Nixa Director of Planning and Development Travis Cossey explained that the facade improvement program was first conceptualized with a downtown district in mind. City employees explored broadening the idea to include additional aging buildings in Nixa, and uniquely arrived at 44 years as an age of distinction.

The Nixa Department of Planning and Development was founded in 1987, which marked the first time that the city of Nixa started keeping accurate building records. 

“Our building records do not go past 1987,” Cossey said. “Anything constructed prior to 1987, they did not keep records for.”

Cossey was able to find an aerial photograph of Nixa taken from a plane in 1975, establishing a 44-year reference of Nixa’s commercial development. Cossey and his staff identified some properties outside of the downtown district around Highway 14 and Main Street that had structures on them in 1975.

“We identified 14 businesses, 14 buildings that would be eligible for funding outside of the original district boundaries,” Cossey said.

Ledbetter, Nixa’s mayor pro tem, presided over the discussion of the facade grant program. Mayor Brian Steele recused himself from all discussion and voting because he operates a business in the downtown Nixa district. Ledbetter commended Cossey and his staff for finding the aerial photograph from 1975 and using it to broaden the scope of the facade improvement program.

“This was innovative, so I appreciate you guys doing that,” Ledbetter said.

Not all of the buildings in downtown Nixa are 44 years of age are older, but they do fall inside the boundary lines on a map drawn when the Nixa City Council initially started exploring the creation of a facade grant program.

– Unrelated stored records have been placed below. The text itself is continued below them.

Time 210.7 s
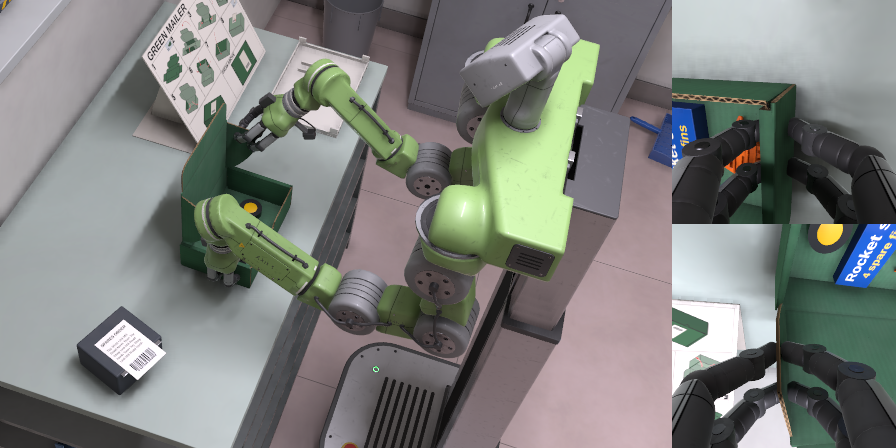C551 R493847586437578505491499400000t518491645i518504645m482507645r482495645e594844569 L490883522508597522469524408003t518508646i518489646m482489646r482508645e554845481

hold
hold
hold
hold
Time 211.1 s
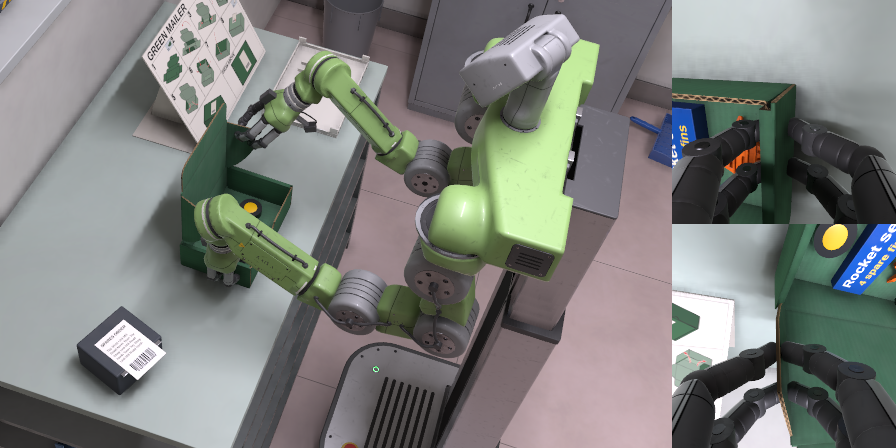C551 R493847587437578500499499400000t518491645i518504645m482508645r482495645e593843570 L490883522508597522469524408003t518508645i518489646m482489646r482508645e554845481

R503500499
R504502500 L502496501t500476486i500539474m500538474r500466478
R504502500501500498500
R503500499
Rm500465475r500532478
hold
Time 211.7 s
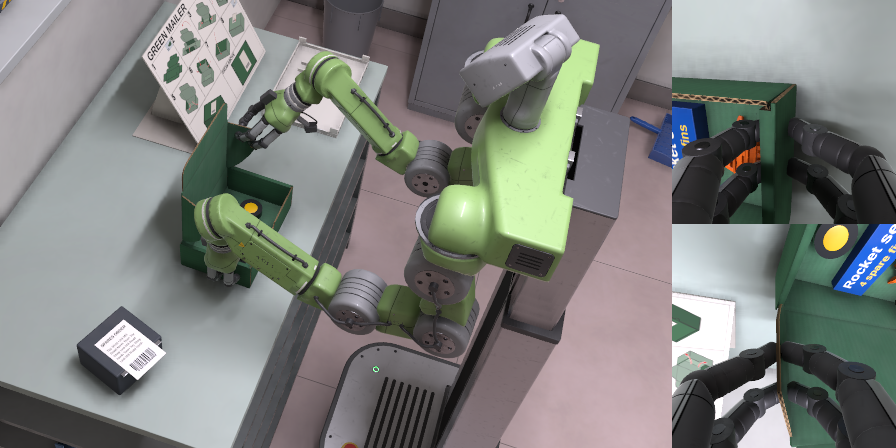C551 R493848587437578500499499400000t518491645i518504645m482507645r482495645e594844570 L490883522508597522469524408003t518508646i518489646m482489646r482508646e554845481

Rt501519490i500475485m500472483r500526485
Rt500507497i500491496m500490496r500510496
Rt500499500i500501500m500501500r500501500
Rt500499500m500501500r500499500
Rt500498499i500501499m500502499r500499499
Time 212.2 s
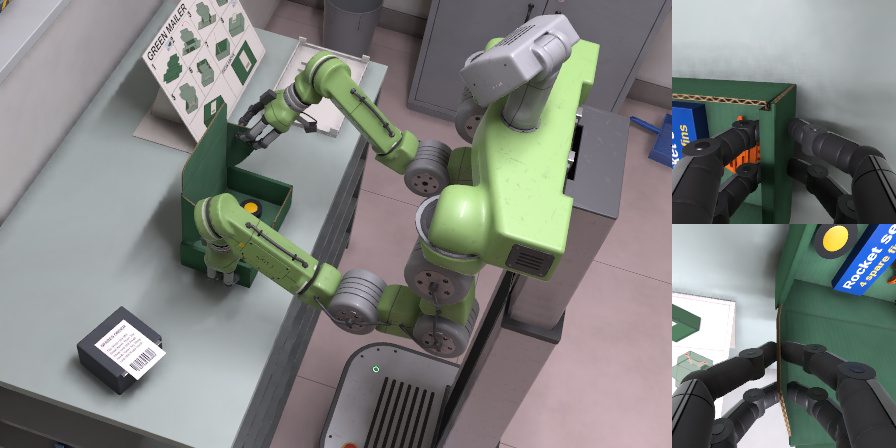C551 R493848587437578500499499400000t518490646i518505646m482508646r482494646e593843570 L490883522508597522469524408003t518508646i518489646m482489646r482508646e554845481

The downtown business owners supported the use of the 44-year-old aerial photograph.

“Just looking at that overlay was very interesting, because a lot of the buildings in the downtown area were already in there. Some of the new ones that were added to that list due to age are also in the fairway of the crossroads, it just starts to extend it out a little bit further,” Albers said.

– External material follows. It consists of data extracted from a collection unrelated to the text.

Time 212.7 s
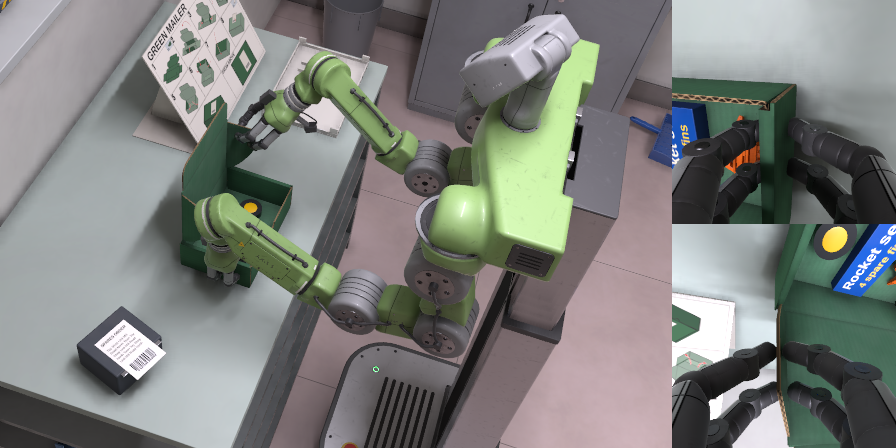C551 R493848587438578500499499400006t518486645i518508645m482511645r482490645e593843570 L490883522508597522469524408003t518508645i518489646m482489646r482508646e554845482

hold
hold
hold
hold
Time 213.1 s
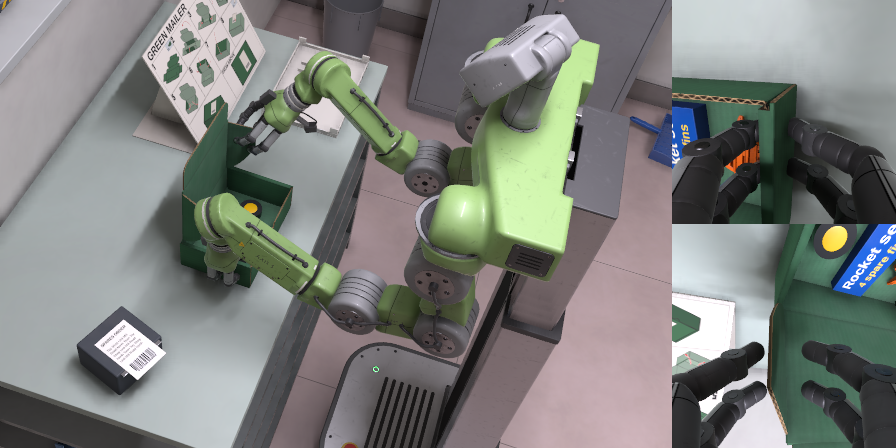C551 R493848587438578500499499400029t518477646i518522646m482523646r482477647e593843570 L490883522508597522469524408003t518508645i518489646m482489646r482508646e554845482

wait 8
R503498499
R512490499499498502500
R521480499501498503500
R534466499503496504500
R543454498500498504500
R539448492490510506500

The city council reached a compromise between defining a downtown district and allowing buildings constructed prior to 1975 to be eligible. Councilman Scott Perryman introduced an idea of a “hybrid” compromise.

“For example, everything in the downtown district regardless of age qualifies. In addition to that, anything pre-’75 qualifies outside of that district,” Perryman said.

The other council members liked Perryman’s hybrid idea so much that they directed Cossey and his staff to run with in it in preparing a bill to one day be adopted into an ordinance.

“As long as we’re feeding back to our businesses, that’s the biggest thing. As long as we’re giving facelifts to the buildings that need facelifts, that’s what I want to see,” Ledbetter said.

Nixa Chamber of Commerce Director Chris Russell also supported the possibility of offering facade improvement grants to business owners outside of the immediate downtown area.

“I love this idea that you guys are considering,” Russell said. “It has to be a part of, at some point, the greater plan to really revitalize downtown, and that’s not just Main Street south, that is basically the downtown district.”

A facade improvement grant program would be subject to annual review and budgetary restrictions by the Nixa City Council. Each year, council members would have discretion on how much money to offer up for building improvement grants.

“The money is not budgeted at this time, just for clarification. We are going to have to come back to council with whatever dollar amount we decide with a budget amendment. The last direction we have from council is to move (money) from the economic development fund, earmarked over to the budget,” Liles said. “Whatever amount we decide, we’ll bring that back for a vote.”